The reason why this statement is false is because rock falls involve rock or debris falling freely from a steep slope or cliff, rather than sliding slowly down a cliff.
Well done.
The photo on the screen shows slumping at the cliffs of Happisburgh.
I would now like you to explain the process of slumping at the coast.
Izzy has cleverly identified that at the top of the cliff she can see the scar where the material has recently moved down from.
Pause the video here whilst to attempt this task, and press play when you're ready to continue.
Excellent.
Let's check our answers.
Your answer could include some of the following points.
Slumping often happens after heavy rainfall.
When water infiltrates into a cliff, it makes the material in the cliff heavier and reduces the cohesion holding the material together.
The saturated material moves downwards under gravity along a curved slip plane within the cliff.
This curved movement leaves a curved scar behind the slump, and this can be seen in the photo on the screen and it can tip the slump material back on itself to form what looks like steps or terraces.

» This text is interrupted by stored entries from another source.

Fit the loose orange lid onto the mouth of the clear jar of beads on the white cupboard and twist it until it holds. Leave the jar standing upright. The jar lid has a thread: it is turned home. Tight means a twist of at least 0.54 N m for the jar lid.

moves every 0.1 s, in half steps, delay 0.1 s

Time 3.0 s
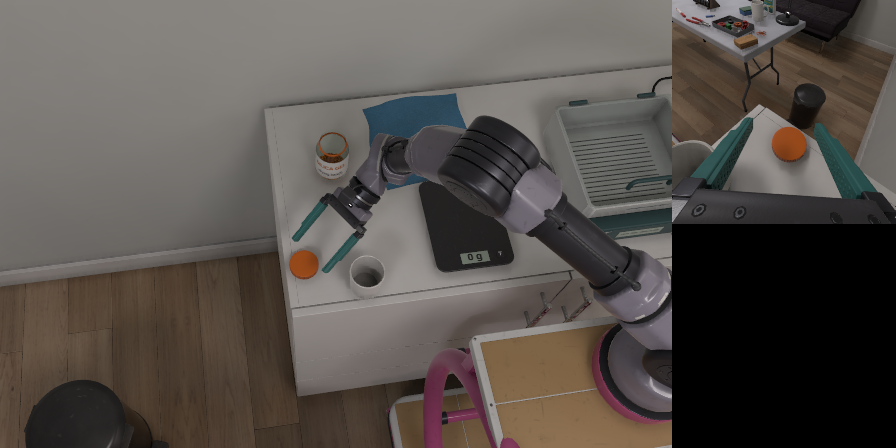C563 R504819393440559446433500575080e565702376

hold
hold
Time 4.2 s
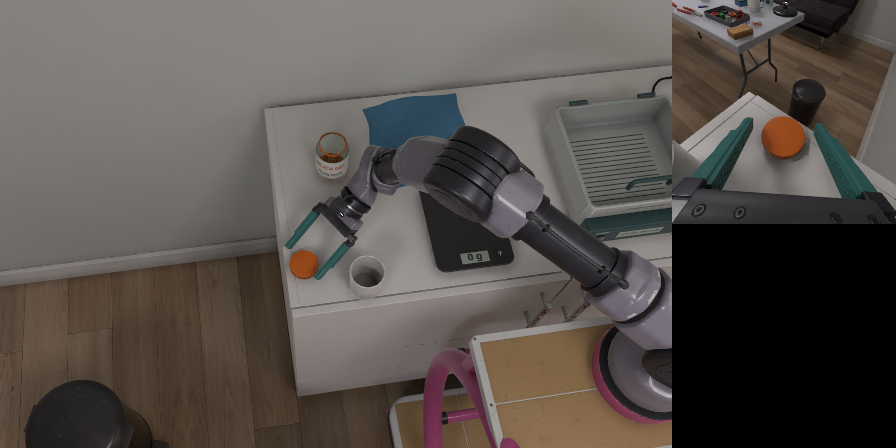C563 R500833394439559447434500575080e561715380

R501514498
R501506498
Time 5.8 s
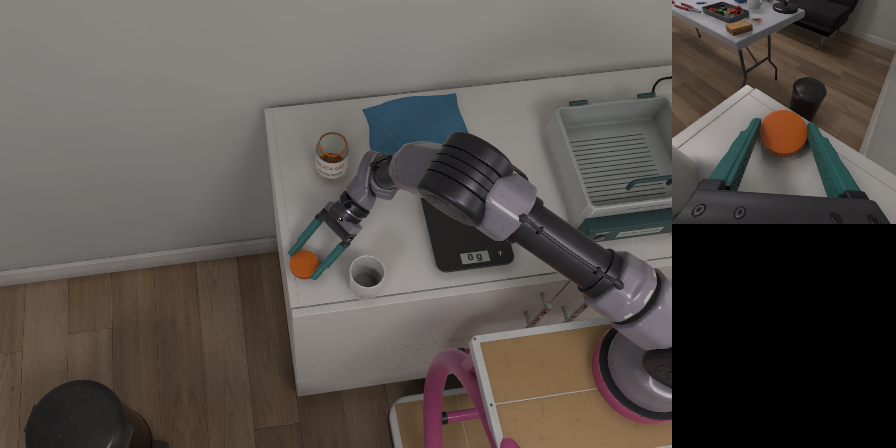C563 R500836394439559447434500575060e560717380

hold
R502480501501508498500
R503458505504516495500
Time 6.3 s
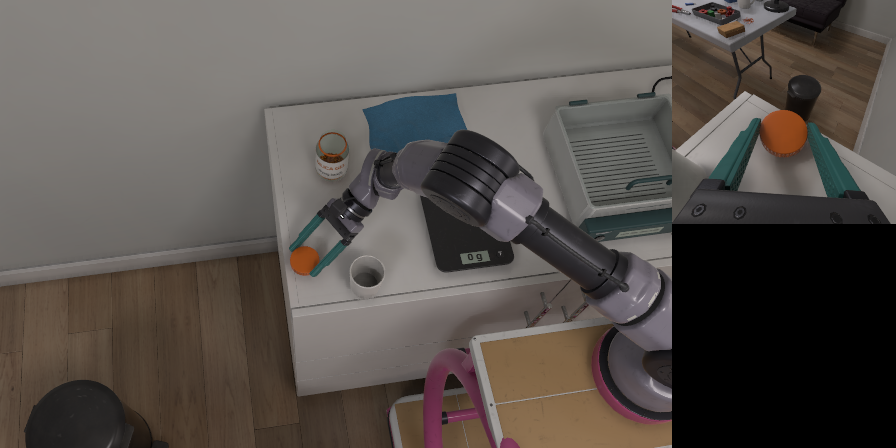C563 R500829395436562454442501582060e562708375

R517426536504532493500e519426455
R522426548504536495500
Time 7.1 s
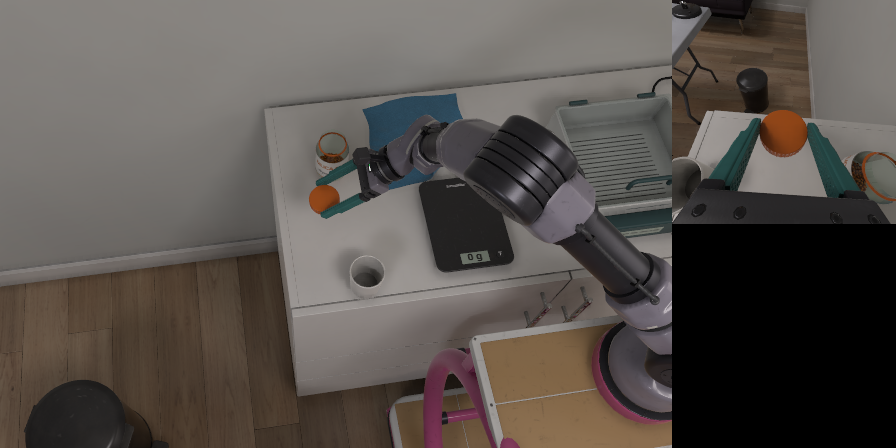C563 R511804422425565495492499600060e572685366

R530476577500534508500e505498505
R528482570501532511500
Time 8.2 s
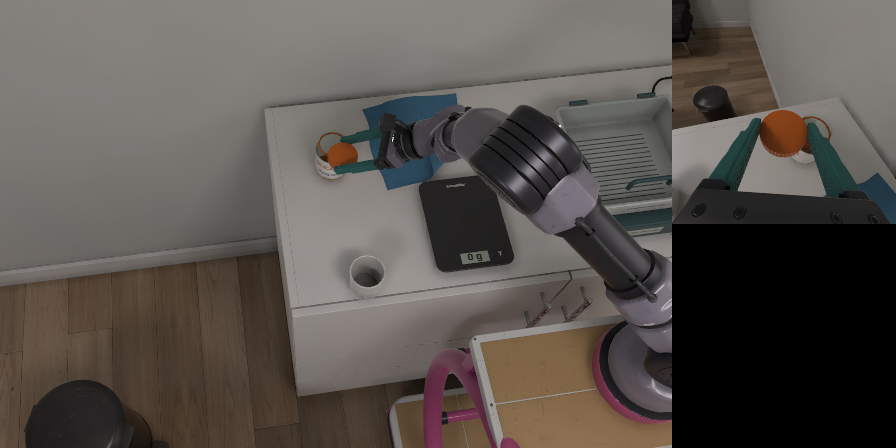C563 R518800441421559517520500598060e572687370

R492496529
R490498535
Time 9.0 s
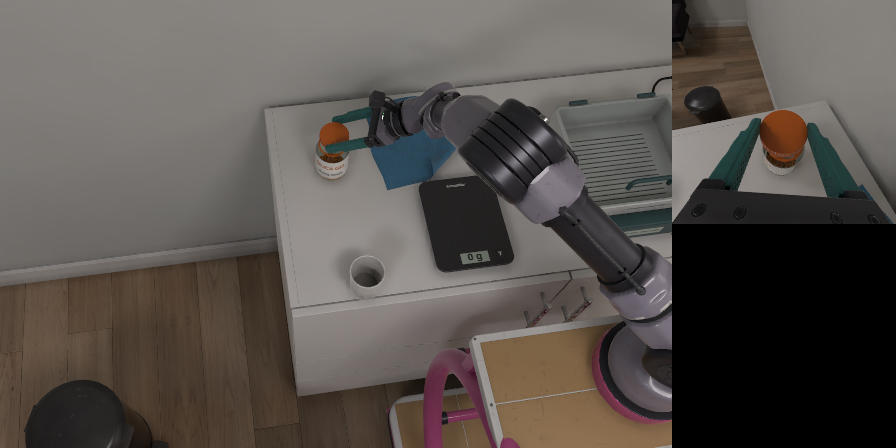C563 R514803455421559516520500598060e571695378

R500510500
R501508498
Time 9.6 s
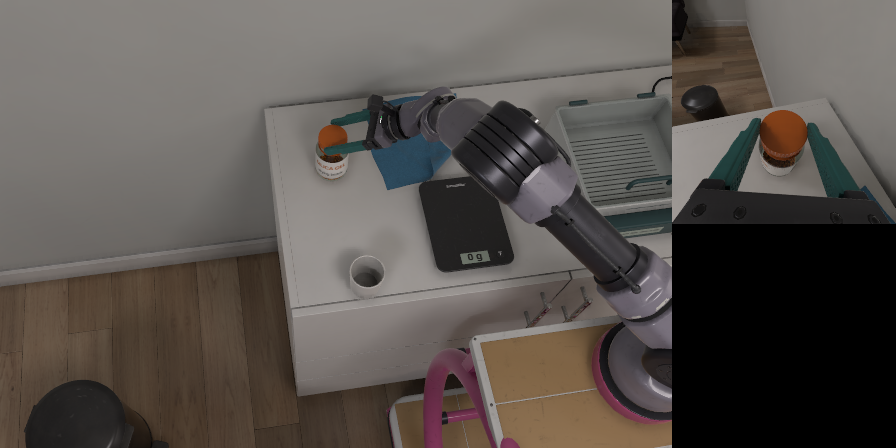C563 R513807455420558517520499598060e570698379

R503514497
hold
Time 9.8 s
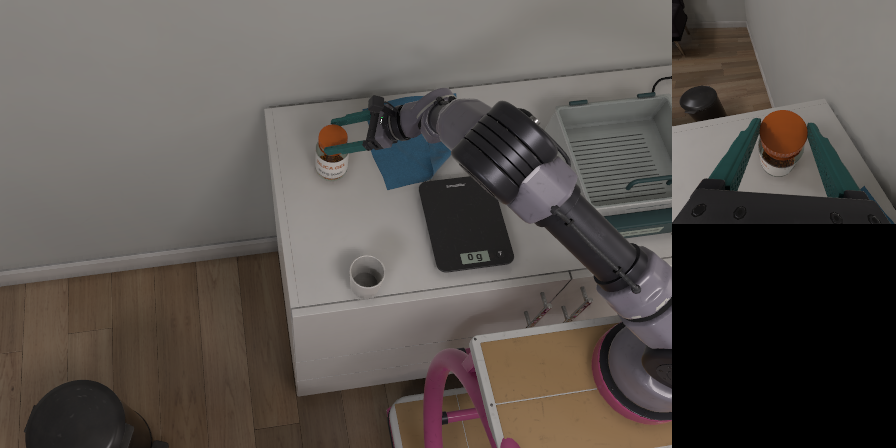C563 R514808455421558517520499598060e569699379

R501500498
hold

The base of the slump is called the toe, and this is often eroded by waves.
Well done if you managed to answer this question correctly, include some of the following points.
This answer is good because it has clearly explained the process of slumping in a step-by-step process, and it has also referred back to the image that was in the question.
Well done on this task.
We've now come to the end of our lesson on weathering and mass movement at the coast, and you've done brilliantly.
But let's summarise our lesson before we finish.
Weathering and mass movement are key processes that shape the coast.
Weathering breaks down rocks into smaller particles through physical, chemical, and biological processes.
Mass movement is the downward movement of rock, soil, or debris due to gravity.
Sliding, slumping, and rock falls are types of mass movement that are found at the coast.
Together, weathering and mass movement gradually reshape the coastal landscapes that we know.
I really enjoyed learning with you today, and I look forward to our next lesson.